Pandanganku berjalan menyusuri sudut lapangan basket SMA
N 3. Mencari sosok yang mampu membuatku betah duduk berjam-jam di sini. Di tepi
lapangan melihat Luna memainkan bola basket dengan tidak begitu bagus
–menurutku–. Bermodus aku sedang menemani Luna sahabatku latihan basket
setidaknya aku bisa memperhatikan sang nomor punggung sebelas memainkan bola
basket di tangannya dan memasukannya ke ring.
Laki-laki itu datang. Laki-laki yang memiliki postur
tubuh lebih kecil dari pemain basket biasanya. Tapi menurutku dia tetap memilik
skill bermain yang bagus. Dia adalah Fathan. Pemain basket sekolahku. Laki-laki
yang aku kagumi sejak aku duduk di kelas X. Senyumnya sore ini menyapaku.
“Ikut main dong, Dhe.” Aku menggeleng. Ia tersenyum
kemudian pergi meninggalkan tasnya di sampingku. Seperti biasa.
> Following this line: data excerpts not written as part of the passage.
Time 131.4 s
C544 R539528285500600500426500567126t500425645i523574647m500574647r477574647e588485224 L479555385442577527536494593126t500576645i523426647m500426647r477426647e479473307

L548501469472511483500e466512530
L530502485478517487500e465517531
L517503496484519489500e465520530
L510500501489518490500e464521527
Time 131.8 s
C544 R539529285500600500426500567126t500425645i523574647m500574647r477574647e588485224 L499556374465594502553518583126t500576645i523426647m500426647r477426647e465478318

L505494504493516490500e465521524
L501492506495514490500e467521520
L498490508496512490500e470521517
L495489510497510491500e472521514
Ku perhatikan caranya mengajari adik kelasnya bermain
basket. Skill-skill apa saja yang bisa Luna dan kawan-kawan lakukan. Sekali
lagi ku katakan, dia begitu manis.
Seusai mengajari adik kelasnya, para senior mengadakan
pertandingan kecil-kecilan atau sparing. Sampai detik ini aku masih belum bisa
menemukan alasan yang tepat kenapa aku bisa menyukai sosok Fathan. Karena ia
pemain basket? Tidak. Aku tidak suka olahraga. Karena ia ganteng? Tidak. Ganteng
itu relative. Karena ia ramah? Bisa jadi. Tapi, kami tak terlalu sering
bertegur sapa kecuali saat ada latihan basket.
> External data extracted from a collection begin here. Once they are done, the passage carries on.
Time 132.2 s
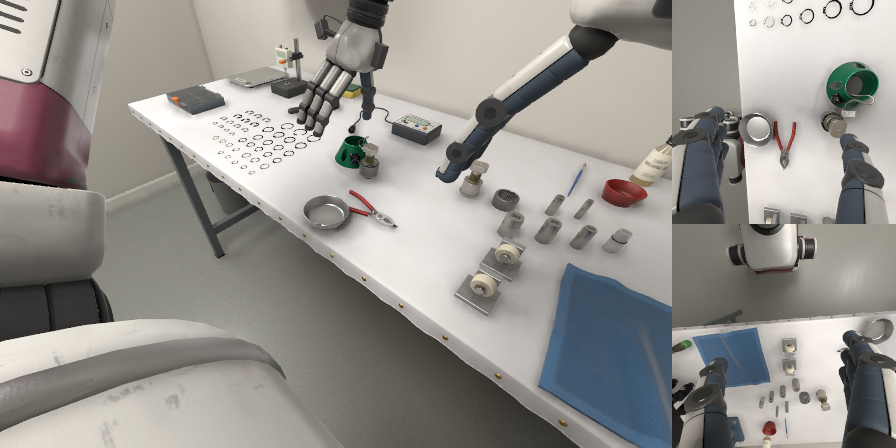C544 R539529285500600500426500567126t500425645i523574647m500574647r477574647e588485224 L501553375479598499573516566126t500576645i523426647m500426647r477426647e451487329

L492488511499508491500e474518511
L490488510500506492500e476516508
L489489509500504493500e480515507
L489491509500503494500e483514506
Dia berlari ke arahku. Tidak, bukan karena ia mencariku.
Ia ingin mengambil botol air mineralnya yang terletak di sampingku.
“Mau sampai kapan jadi penonton?” Aku tersenyum kemudian
tertunduk.
Ia merogoh tasnya mencari sesuatu yang aku juga tidak tau
itu apa. Sampai akhirnya sebuah boneka kayu jatuh dari tasnya yang tersangkut
dengan handuknya. Perhatianku tertuju pada boneka itu. Seorang pemain basket
dengan wajah yang tidak terlalu jelas ukirannya. Spontan tanganku terjulur
untuk mengambilnya.
“Keren, kan?”
“Abang yang buat?” Tanyaku meragu.
Iya tersenyum kemudian menggeleng. “Seseorang yang
memberikannya untukku. Jika kamu mau, kamu bisa menyimpannya.”
“Bagaimana bisa aku memilikinya sementara ini pemberian
dari seseorang untuk abang. Aku yakin ini pasti begitu berarti untuk abang.”
Fathan menarik boneka itu dari tanganku. Dia menggeleng
dengan senyum yang entah mengapa tak semanis biasanya. Ada suatu garis
kesedihan di baliknya.
“Dia pernah menjadi hal terindah dalam hidupku. Rambut
panjangnya, mata indah berwarna coklat yang mampu meninggalkan sebuah rasa yang
amat dalam di sini. Dia memberikan ini dengan alasan ini adalah reward buatku
karena sudah bermain dengan baik. Namun, tak lama dia pergi meninggalkanku
tanpa pamit, atau salam perpisahan. Sampai sekarang aku juga nggak tau dia di
mana. Ambillah ini, Dhea. Dengan menyimpan ini, sama saja dengan aku berjalan
di tempat. Aku ingin maju, Dhe.”
Aku meraih boneka itu. Memperhatikannya lekat-lekat.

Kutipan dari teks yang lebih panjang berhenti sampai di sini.